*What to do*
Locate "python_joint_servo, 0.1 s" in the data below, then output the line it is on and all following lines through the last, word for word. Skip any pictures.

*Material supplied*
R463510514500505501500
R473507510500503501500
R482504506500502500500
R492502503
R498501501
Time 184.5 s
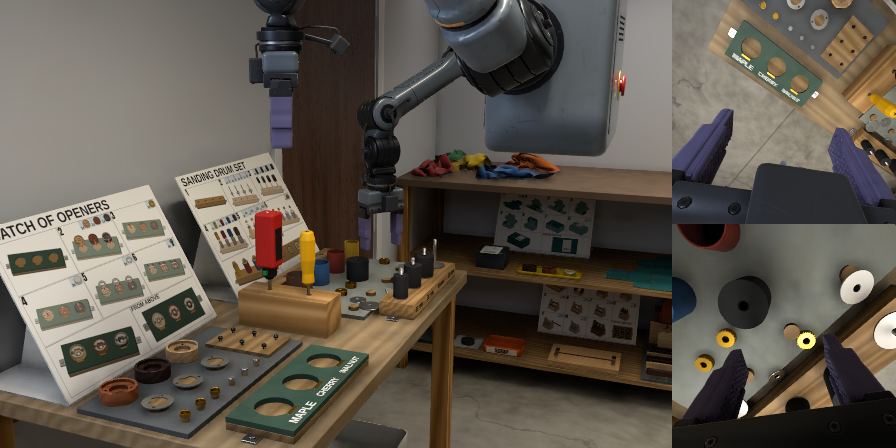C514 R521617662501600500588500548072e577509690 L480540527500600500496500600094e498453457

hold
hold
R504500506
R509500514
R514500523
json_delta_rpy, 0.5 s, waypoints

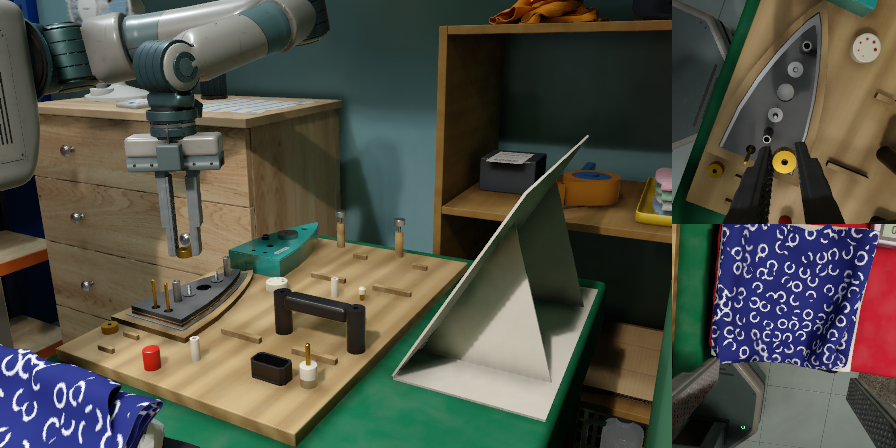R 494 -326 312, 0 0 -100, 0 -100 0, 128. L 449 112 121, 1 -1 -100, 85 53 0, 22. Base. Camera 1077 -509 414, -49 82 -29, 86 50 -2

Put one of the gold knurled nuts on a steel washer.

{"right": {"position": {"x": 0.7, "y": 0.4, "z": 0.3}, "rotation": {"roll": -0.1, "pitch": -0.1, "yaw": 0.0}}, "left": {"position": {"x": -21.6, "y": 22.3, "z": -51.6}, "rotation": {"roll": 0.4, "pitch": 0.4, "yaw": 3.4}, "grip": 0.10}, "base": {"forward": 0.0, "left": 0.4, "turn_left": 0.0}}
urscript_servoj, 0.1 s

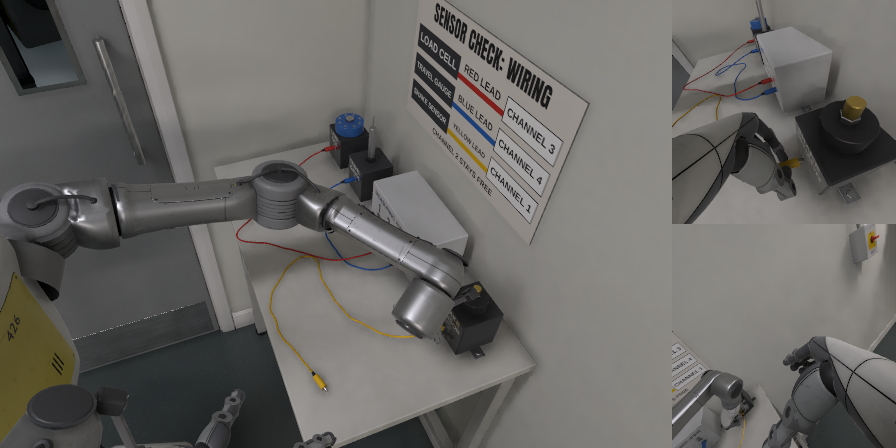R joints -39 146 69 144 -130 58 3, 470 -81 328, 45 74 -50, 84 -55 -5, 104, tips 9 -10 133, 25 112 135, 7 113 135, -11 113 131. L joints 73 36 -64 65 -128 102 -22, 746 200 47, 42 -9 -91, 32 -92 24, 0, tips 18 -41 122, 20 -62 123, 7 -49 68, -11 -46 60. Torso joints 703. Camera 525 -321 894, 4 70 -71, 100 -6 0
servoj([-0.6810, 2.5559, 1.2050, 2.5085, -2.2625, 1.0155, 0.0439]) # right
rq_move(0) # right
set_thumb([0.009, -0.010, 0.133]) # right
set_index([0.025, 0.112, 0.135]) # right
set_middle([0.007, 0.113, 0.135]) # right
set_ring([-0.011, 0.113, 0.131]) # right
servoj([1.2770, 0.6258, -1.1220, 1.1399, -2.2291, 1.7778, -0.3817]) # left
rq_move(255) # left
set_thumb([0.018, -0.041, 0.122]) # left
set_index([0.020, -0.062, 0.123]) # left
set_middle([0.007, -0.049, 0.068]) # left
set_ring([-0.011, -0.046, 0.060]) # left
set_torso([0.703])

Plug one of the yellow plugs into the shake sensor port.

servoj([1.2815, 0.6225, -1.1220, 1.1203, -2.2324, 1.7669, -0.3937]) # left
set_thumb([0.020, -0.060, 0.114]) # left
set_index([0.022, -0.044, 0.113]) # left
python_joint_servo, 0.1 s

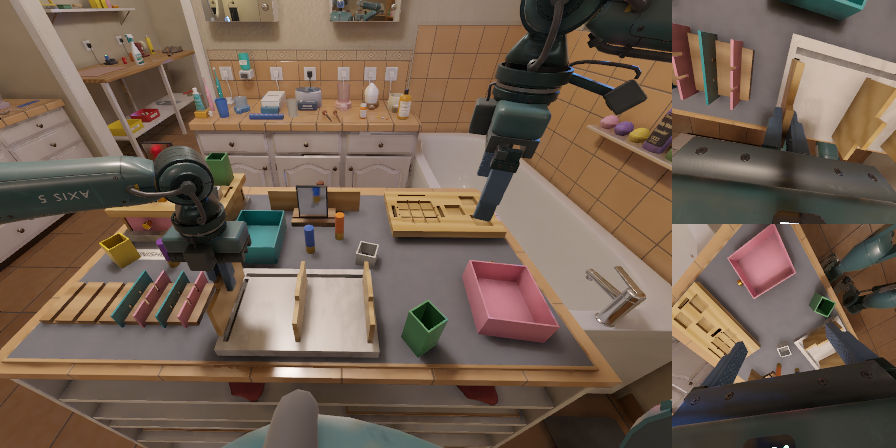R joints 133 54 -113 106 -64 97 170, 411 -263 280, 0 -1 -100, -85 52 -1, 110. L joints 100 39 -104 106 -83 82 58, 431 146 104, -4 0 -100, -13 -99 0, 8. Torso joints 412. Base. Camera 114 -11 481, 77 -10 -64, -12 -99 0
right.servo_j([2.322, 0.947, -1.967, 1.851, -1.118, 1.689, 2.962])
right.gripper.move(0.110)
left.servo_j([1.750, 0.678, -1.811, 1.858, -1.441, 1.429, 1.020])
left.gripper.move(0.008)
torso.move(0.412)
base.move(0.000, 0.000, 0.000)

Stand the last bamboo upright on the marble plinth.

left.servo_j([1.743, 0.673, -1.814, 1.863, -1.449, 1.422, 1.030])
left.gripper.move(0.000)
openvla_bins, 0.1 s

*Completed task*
python_joint_servo, 0.1 s

R joints 133 54 -113 106 -64 97 170, 411 -263 280, 0 -1 -100, -85 52 -1, 110. L joints 100 39 -104 106 -83 82 58, 431 146 104, -4 0 -100, -13 -99 0, 8. Torso joints 412. Base. Camera 114 -11 481, 77 -10 -64, -12 -99 0
right.servo_j([2.322, 0.947, -1.967, 1.851, -1.118, 1.689, 2.962])
right.gripper.move(0.110)
left.servo_j([1.750, 0.678, -1.811, 1.858, -1.441, 1.429, 1.020])
left.gripper.move(0.008)
torso.move(0.412)
base.move(0.000, 0.000, 0.000)

Stand the last bamboo upright on the marble plinth.

left.servo_j([1.743, 0.673, -1.814, 1.863, -1.449, 1.422, 1.030])
left.gripper.move(0.000)
openvla_bins, 0.1 s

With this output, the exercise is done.